MB: I actually managed to solve it differently
MB: ... automatic (i.e. quick & easy) converter for this (Convert Glossary <-> Memory for terms), built into CT...
But, but... it's already there. Just import/export them files. Better than using TMXEditor actually, considering your love for BIG things (TMXEditor can't handle large TMX files without splitting them first).
Yeah, I forgot that CT can of course also convert between glossaries and memories for terms (via Memory > Import ... e.g.). However, that's not what I meant: I meant a built in converter in CT that also respects synonyms.
MB: I meant a built in converter in CT that also respects synonyms.
Hans CafeTran Wiki: Why are you using a TM for terms, Michael?
I can think of a few reasons:
I was experimenting with importing a project specific TXT glossary into my project TMX, to see what the difference would be like in practice.
Hans (woorden) = black
Michael B = green
I can think of a few reasons:
• He needs to share the terms with a colleague (if I wanted to share terms I would definitely not send someone a TMX; I would probably send an Excel file; most translators don't even have a TMX editor installed or know what it is)
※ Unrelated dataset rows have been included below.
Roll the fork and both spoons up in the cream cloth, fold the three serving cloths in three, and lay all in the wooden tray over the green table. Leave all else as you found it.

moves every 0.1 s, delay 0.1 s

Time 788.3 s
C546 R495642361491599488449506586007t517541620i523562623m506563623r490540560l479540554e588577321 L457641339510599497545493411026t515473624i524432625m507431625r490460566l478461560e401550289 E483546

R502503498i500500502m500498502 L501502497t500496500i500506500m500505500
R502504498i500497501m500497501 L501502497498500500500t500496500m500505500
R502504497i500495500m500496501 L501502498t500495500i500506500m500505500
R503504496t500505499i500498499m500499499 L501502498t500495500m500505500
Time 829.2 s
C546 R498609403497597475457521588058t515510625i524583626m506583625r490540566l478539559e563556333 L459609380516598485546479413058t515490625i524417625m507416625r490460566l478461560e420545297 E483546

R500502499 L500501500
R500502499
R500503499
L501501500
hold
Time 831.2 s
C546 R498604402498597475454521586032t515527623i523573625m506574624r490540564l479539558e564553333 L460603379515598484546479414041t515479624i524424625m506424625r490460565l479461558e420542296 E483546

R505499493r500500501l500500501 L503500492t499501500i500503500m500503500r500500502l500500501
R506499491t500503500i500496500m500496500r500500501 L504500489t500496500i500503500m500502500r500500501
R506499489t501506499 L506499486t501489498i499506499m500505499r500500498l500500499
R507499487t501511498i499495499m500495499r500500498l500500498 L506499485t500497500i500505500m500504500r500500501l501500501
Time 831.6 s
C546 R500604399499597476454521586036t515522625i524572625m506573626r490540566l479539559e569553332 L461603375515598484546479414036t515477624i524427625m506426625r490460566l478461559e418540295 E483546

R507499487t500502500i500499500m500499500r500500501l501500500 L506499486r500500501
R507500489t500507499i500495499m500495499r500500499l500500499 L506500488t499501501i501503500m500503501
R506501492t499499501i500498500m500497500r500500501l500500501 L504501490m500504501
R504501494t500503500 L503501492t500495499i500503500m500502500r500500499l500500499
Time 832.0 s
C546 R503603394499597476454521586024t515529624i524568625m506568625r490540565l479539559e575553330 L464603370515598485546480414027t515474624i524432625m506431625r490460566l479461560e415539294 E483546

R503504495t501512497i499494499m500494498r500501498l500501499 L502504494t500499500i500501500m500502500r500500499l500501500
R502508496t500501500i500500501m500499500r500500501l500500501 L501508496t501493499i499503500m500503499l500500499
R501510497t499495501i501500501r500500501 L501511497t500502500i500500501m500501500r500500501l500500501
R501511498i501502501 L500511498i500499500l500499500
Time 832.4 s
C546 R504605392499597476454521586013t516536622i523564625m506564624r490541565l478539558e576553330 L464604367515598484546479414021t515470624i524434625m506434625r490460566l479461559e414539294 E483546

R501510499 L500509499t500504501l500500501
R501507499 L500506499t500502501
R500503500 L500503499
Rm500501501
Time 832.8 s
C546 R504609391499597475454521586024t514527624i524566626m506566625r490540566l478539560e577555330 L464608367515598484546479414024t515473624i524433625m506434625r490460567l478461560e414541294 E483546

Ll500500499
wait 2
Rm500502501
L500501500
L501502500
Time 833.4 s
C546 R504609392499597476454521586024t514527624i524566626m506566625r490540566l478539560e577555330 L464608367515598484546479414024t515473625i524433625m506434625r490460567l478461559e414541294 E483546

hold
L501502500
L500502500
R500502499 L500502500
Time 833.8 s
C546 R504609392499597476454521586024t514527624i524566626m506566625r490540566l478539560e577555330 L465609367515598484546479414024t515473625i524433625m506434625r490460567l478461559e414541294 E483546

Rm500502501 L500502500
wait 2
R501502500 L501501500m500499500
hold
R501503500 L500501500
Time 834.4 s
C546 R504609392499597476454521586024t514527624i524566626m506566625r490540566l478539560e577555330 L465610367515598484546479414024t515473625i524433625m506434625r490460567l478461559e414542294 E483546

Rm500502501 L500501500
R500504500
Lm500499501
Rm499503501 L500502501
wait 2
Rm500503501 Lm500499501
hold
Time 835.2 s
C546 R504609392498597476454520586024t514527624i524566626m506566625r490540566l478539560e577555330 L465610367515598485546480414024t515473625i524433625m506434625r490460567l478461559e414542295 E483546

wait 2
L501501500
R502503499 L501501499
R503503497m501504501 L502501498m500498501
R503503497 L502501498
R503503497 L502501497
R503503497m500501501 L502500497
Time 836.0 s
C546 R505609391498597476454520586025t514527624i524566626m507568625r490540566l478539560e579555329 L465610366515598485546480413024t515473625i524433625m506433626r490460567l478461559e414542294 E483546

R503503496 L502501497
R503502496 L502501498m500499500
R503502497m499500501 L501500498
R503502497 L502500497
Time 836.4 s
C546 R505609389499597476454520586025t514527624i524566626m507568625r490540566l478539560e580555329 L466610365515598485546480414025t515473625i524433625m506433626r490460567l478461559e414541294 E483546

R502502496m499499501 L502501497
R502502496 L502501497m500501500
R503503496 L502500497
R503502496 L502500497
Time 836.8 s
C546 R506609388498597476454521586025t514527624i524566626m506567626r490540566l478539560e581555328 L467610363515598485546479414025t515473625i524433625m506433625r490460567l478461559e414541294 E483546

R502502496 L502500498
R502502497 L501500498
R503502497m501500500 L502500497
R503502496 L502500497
• He needs to use them in another CAT tool (most other CAT tools prefer to import terminology from an Excel file or a delimited text file (usually .txt or .csv))
• He wants to use them in Recall (nope)
• He wants to see if he can benefit from them in Slate Desktop (I don't yet know what format Slate's dictionaries will be in, or if it will even have the ability to use dictionaries/glossaries, but i doubt it will be in TMX format; however, who knows, it might)
• He finally came to the conclusion that I am right (which is of course actually the prime reason)(definitely nope)
Speaking more generally though, I think that having a converter that can convert between terminology containers and translation memory containers, and one that can respect synonyms, would be a valuable asset to CT. The ability to convert a glossary containing synonyms into a TMX (or vice versa) is actually something that other users of other CAT tools may also find useful. They would of course have to fiddle around a bit to get their format into the CafeTran format, or vice versa (e.g., memoQ separates its synonyms differently in its delimited CSV terminology containers, but it isn't all too difficult to convert that into the CafeTran glossary format), but I can see how this could be a selling point. Currently, there don't seem to be any good converters that can do this.
I was thinking more in "terms" of getting rid of those synonyms and regular expressions, and then turning them in to TMX for fuzziness and more control. For exchange purposes, a one-click conversion is already available.
MB: but i doubt it will be in TMX format
I don't think the dictionaries are, but I do think you can import TMX files (that will then be converted, like in Total Recall). We'll see. You'll see. I won't.
As far as I can see, a "package" for Windows already exists, not supported by the Moses project, but I don't think Tom's Slate Desktop is either.
@Hans CafeTran Wiki:
It is not a ‘one-man, one-time experiment’ that leads me to believe that this feature would be useful, but the fact that it is something general, and very important.
CT has two formats to store terminology in. It would therefore not be so strange if CT also had a way to convert back and forth between these two. This seems pretty reasonable to me, and something that users (new and old) might actually expect and find useful.
A possible use case: after listening to the older users argue endlessly about the old Glossaries vs Memories for Terms issue, a new user decides he/she would like to try one of them out, but can't figure out how to convert their current choice of terminology format into the other format. They look around in the menus for a Converter, but cannot find one.
This is not some crazy feature that no one will ever use or understand, but basic (missing) functionality.